The most common type of shot is the Wrist shot with over a total of 40000 shots for the 2019-2020 season. This is not too surprising as it is the quickest shot to pull off and it can be effective from a wide variety of distance.
The most dangerous dangerous type of shot based on % of goal scored would be tip in at 16.66%, which represent situations where a player stand in front of the net to try and redirect a pass into the net. This is not too surprising as these type of plays challenge goalies to make quick save and gives them less time to prepare from the shot. We can also see that this is a play that is harder to pull off than just shooting the puck due to the low amount of shots made this way during a year. We could therefore expect a team that is more able to set up tip-in plays to be able to win more often.

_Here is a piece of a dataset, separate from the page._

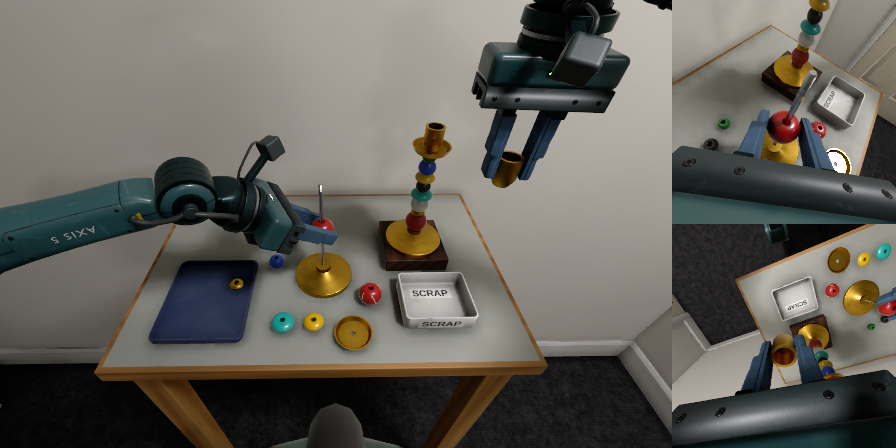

By analyzing the distance of a shot to the net and it’s probability of producing a goal, we can see that the probability is very high in a distance less than 10 ft from the net. This area provides clean shots on goal and is one of the most effective zones of snapping off a quick wrist shot.
We also see a lot of noise in the goal probability of shots coming from far away, this is mainly due to a low frequency of shots from that far and also from empty net goals which allows a team to aim the net from afar and shoot in it even from the defensive zone.

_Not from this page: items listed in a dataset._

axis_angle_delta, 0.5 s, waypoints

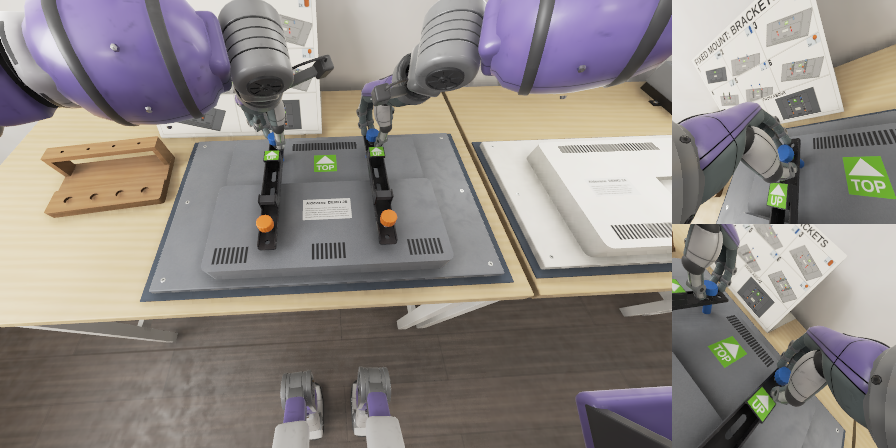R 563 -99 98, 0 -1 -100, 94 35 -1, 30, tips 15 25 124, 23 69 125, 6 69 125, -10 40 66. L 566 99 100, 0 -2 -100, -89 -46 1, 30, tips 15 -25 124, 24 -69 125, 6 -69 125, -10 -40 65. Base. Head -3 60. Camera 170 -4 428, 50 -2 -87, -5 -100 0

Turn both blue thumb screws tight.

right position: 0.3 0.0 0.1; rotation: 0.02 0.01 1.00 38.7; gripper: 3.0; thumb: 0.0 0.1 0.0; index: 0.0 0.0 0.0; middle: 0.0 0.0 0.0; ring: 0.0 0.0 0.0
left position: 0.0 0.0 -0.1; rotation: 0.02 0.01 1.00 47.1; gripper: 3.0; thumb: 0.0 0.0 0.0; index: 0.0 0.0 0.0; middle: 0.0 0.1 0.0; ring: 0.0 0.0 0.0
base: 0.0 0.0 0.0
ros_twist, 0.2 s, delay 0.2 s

By comparing the 3 graphs and focusing our analysis on shots from less than 100 ft for the reason stated above, we can see that results by year are pretty stable. This is due to a consistent ruleset in the past couple years. If some rule changes happened giving goalers smaller equipment on widening the net we might’ve seen a distribution shift in our figures.
What we can see in this graphs, in all of the shot types, distance is inversely related to the probability of scoring.
We can also see that tip ins seem to be pretty effective when the distance to the net is less than 20 ft but their effectiveness dive down afterward. This can be explained by the fact that tip in shots are usually less strong as you don’t take a lot of time to transfer power to the shot so from two far away goalers have an easier time stopping those shots.
Looking at the 20-40 feet range, We can see that the most effective shots tend to be snap-shot and slap shots which allows player to make stronger shots that are able to surprise goalers.
From this analysis, our conclusion is that the best shot is dependent on your distance to the net and if we were a coaching team, these are the instruction we’d give to our player to try and maximise our scoring chance:
If you are less than 20 feet away from the net and want to take a shot, look around to see if a player is in position for a tip in, otherwise take a wrist shot on net.
If you are in the 20-40 feet range, try to surprise the goaler with a snap shot or a slap shot.
If you are further away from the net, look for a player in a better position than you.